Besides the budget and its reforms, Lapid listed lowering unemployment and the national debt, not locking down for the coronavirus, and becoming the world’s first country to administer COVID-19 booster shots.

He said his government persuaded dozens of countries to boycott the antisemitic Durban conference, “dramatically” improved ties with the US, Europe, Egypt and Jordan, and opened diplomatic installations in Morocco, the United Arab Emirates and Bahrain.

Lapid added the government’s plan for fighting violence in the Arab sector, and its funding for Holocaust survivors and integrating the disabled into the workforce.

“What we did in six months had not been done here in six years,” Lapid said.

The opposition has its own list, which also starts with survival. There were those who said Netanyahu would quit politics and go make millions once the government was formed or after it proved its staying power by passing the budget.

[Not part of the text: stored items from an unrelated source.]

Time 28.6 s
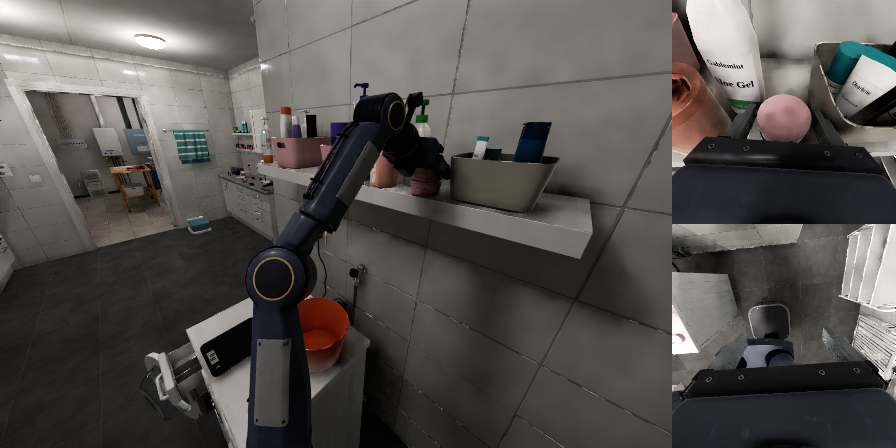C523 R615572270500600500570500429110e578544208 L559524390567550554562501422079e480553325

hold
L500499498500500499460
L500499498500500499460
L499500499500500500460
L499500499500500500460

The more cynical Netanyahu critics circled this Monday as the date he’d quit, because his wife and children had their cars, chauffeurs and bodyguards that the state funded for the past 12 years taken away. But that same night he was burning the midnight oil in the Knesset plenum.

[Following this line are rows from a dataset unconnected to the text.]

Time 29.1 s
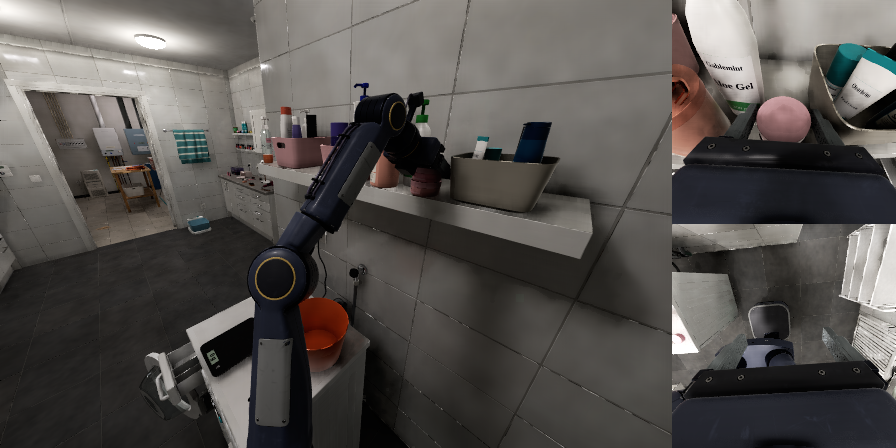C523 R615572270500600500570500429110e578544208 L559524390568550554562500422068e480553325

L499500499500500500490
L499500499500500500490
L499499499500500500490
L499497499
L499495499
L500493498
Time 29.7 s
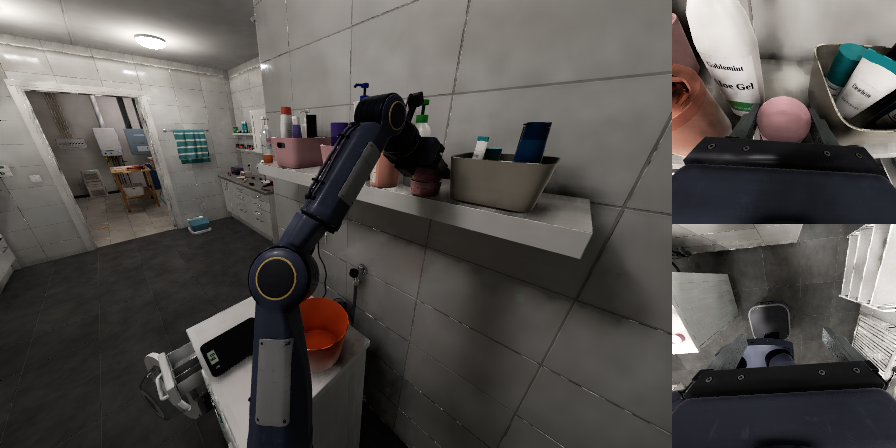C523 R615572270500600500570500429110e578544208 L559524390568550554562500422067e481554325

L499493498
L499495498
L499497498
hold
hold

The Likudniks note that their government was criticized for wasting taxpayer funds on the Norwegian Law, which allows ministers to quit the Knesset in favor of the next candidates on their party lists. After the leaders of the current coalition criticized them, they expanded the bill, and enabled 21 ministers and deputy ministers to be replaced so far, at an enormous cost.

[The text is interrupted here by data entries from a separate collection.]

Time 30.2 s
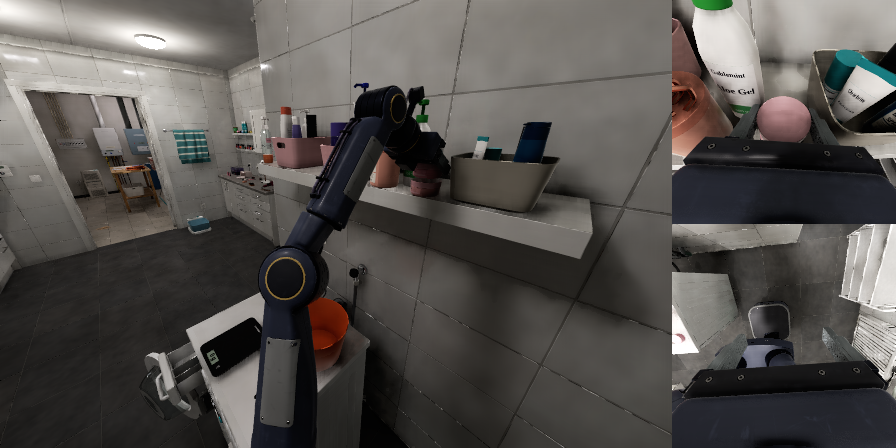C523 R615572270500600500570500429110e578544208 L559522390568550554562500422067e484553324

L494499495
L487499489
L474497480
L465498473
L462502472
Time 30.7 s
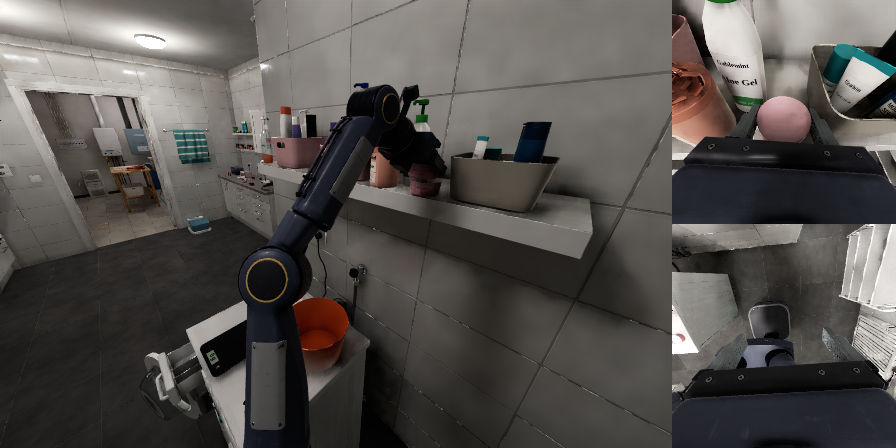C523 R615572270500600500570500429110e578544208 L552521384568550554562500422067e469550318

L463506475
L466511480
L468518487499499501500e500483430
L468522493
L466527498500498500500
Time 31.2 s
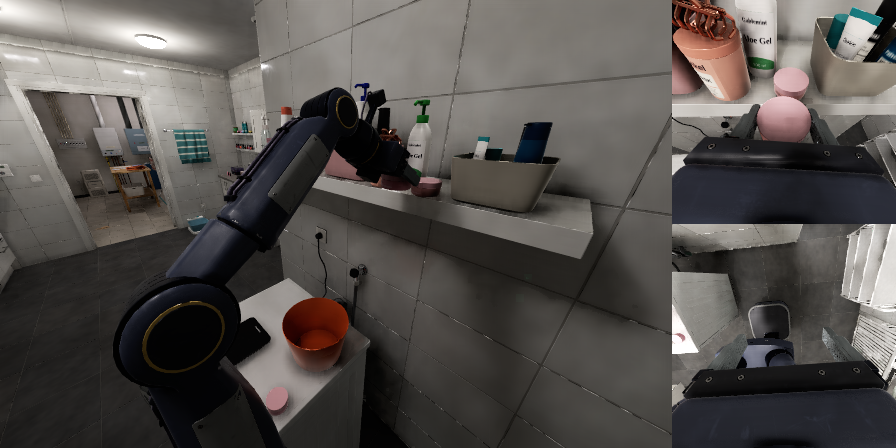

After the Likud was panned for making too many political appointments, neither New Hope nor Yesh Atid has done anything different. Former Yesh Atid MKs are ambassadors around the world, and New Hope’s candidates that aren’t in the Knesset received plum posts in the party’s ministries.

Two Likud governments are the largest in Israel’s history. But the current one, with 28 ministers and six deputies, is not far behind.

Bennett built himself up politically by criticizing the previous government’s zigzagging on the coronavirus. But he is just as guilty recently. He did not close down the economy, but he closed down Israel to tourists for Christmas, paralyzing the tourism industry, which is one of Israel’s top sources of income. The tour guides who heard about the compensation package he proposed after they protested against the government’s policies said they did not know whether to laugh or cry.

Gilat Bennett humiliated her husband by going abroad with his kids against his will and his advice to the public. Netanyahu’s character on the Eretz Nehederet satire show mocked him by saying that there is no real change if the prime minister’s wife is still in charge. Bennett’s character responded that when Netanyahu was in power, both his wife and his son overruled him.

On matters related to the Diaspora, there is still no Western Wall agreement or Jewish Agency chairman, which is the coalition’s fault. There is no Knesset Immigration, Absorption and Diaspora Affairs Committee, which is the opposition’s fault.

With six months done in a term of nearly four-and-a-half years, both coalition and opposition officials admit privately that there is plenty of time for them to correct their mistakes.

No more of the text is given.